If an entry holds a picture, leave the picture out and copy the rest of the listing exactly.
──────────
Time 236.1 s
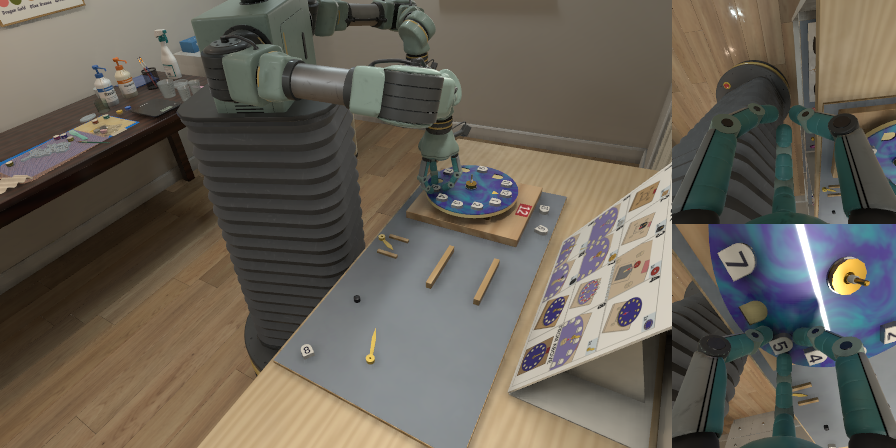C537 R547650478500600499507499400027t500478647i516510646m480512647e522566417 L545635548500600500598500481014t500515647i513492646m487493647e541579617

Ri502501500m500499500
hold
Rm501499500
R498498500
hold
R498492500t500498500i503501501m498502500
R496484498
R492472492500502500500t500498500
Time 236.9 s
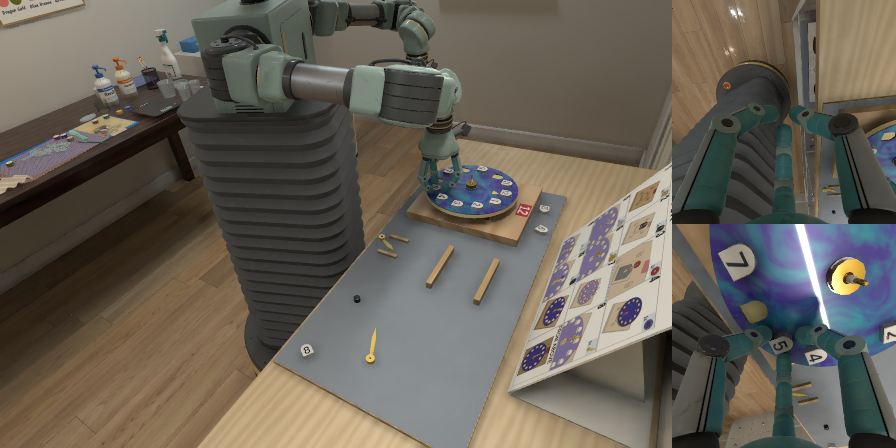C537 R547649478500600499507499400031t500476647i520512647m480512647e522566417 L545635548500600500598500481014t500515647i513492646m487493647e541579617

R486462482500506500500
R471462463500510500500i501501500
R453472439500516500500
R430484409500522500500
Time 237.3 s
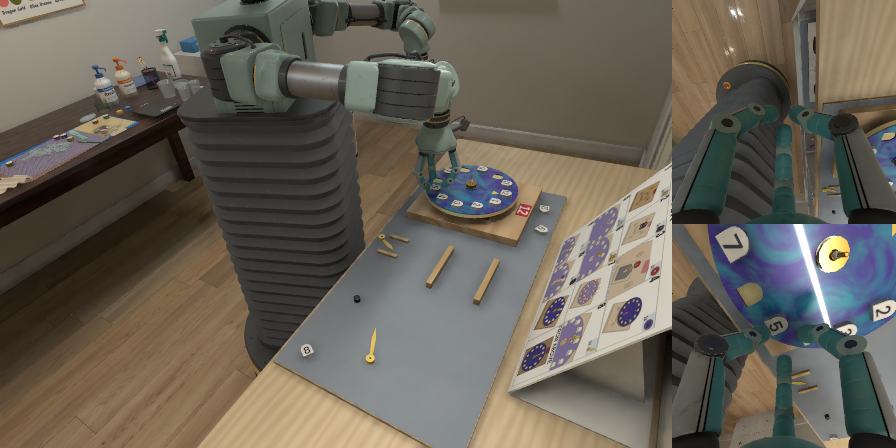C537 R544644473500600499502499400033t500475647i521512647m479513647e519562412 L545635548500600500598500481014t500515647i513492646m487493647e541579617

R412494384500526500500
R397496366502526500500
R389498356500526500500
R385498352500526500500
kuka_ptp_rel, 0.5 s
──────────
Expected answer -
Time 236.1 s
C537 R547650478500600499507499400027t500478647i516510646m480512647e522566417 L545635548500600500598500481014t500515647i513492646m487493647e541579617

Ri502501500m500499500
hold
Rm501499500
R498498500
hold
R498492500t500498500i503501501m498502500
R496484498
R492472492500502500500t500498500
Time 236.9 s
C537 R547649478500600499507499400031t500476647i520512647m480512647e522566417 L545635548500600500598500481014t500515647i513492646m487493647e541579617

R486462482500506500500
R471462463500510500500i501501500
R453472439500516500500
R430484409500522500500
Time 237.3 s
C537 R544644473500600499502499400033t500475647i521512647m479513647e519562412 L545635548500600500598500481014t500515647i513492646m487493647e541579617

R412494384500526500500
R397496366502526500500
R389498356500526500500
R385498352500526500500
kuka_ptp_rel, 0.5 s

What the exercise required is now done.